Chemical test methods
Chemical methods have an important role during corrosion testing, particularly during the analysis of chemical reactions that cause corrosion. Using gravimetric methods, the amount of material mass lost in corrosive conditions can be determined. By monitoring the pH value, the exposure of the samples to acids/bases can be determined. Ion chromatography (IC) helps with the determination of concentration of corrosive ions such as chloride and sulphate.
The chemical composition of samples can be analysed effectively using energy-dispersive X-ray spectroscopy (EDX). EDX utilises X-rays to identify and quantify the chemical elements in a sample. This method is often used to verify if there is contamination on the surface of samples, to identify foreign-matter inclusions in materials and to detect the finest traces of corrosion that are not visible to the naked eye.
Materialographic test methods
For the detailed analysis of wear and corrosion mechanisms, in materialography various microscopic methods are used that provide specific insights into the structure and composition of the samples. Light microscopy makes it possible, for instance, to analyse the surface structure and the nature of the corrosion at the microscopic level to obtain initial indications of the extent of the corrosion. In addition, scanning electron microscopy (SEM) provides high-resolution images of the surface morphology that can be examined in greater detail using energy-dispersive X-ray spectroscopy (EDX) to analyse the chemical composition of the corroded areas.
Applications for corrosion testing
Automotive
In the automotive industry, corrosion mechanisms are tested to ensure the safety, durability and quality of vehicles. These tests include checking the corrosion resistance of bodywork parts, suspension elements and other components potentially susceptible to corrosion.
Aerospace industry
Aircraft are subjected to extreme ambient conditions such as moisture, salt spray and temperature fluctuations that can accelerate corrosion.

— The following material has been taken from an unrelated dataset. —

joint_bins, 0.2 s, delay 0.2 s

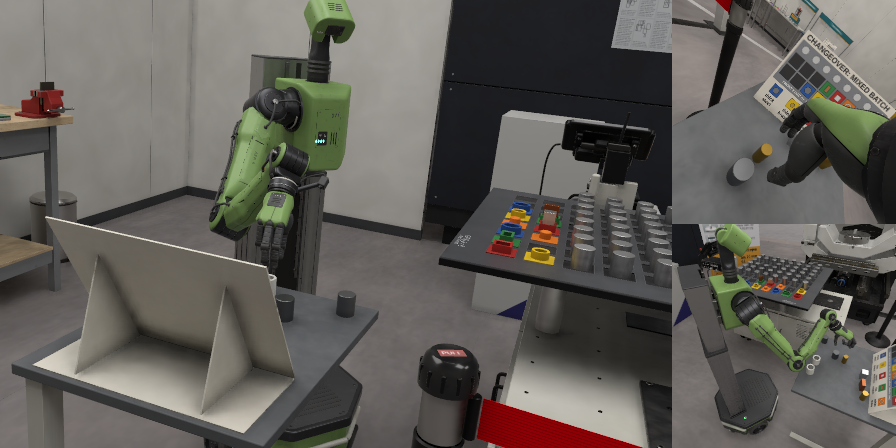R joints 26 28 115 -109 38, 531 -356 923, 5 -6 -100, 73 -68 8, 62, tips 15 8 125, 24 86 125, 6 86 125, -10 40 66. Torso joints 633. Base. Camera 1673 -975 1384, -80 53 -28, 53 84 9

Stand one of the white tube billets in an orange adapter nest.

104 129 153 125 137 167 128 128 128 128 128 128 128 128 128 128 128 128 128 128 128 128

By means of regular corrosion testing, potential corrosion damage can be detected and rectified at an early stage to prevent failures and accidents.
Electronics manufacturing
Korrosion kann die Leistung von elektronischen Bauteilen beeinträchtigen und zu Ausfällen führen. Deshalb werden für die Elektronikindustrie elektronische Bauteile und Gehäuse auf ihre Beständigkeit gegenüber Korrosion in feuchten oder chemisch aggressiven Umgebungen getestet.
Battery cell analytics
Corrosion can degrade the performance and service life of battery cells. By means of comprehensive damage analysis in battery cell analytics, it is determined whether corrosion on battery cells was caused by external environment effects, incorrect manufacturing processes or material defects.
Summary: corrosion testing
Corrosion testing is an essential method for evaluating the corrosion resistance of materials and products. It includes various test procedures and test methods with the goal of simulating the behaviour of materials in corrosive environments, that is environments that cause long-term decay, and detecting potential weak spots.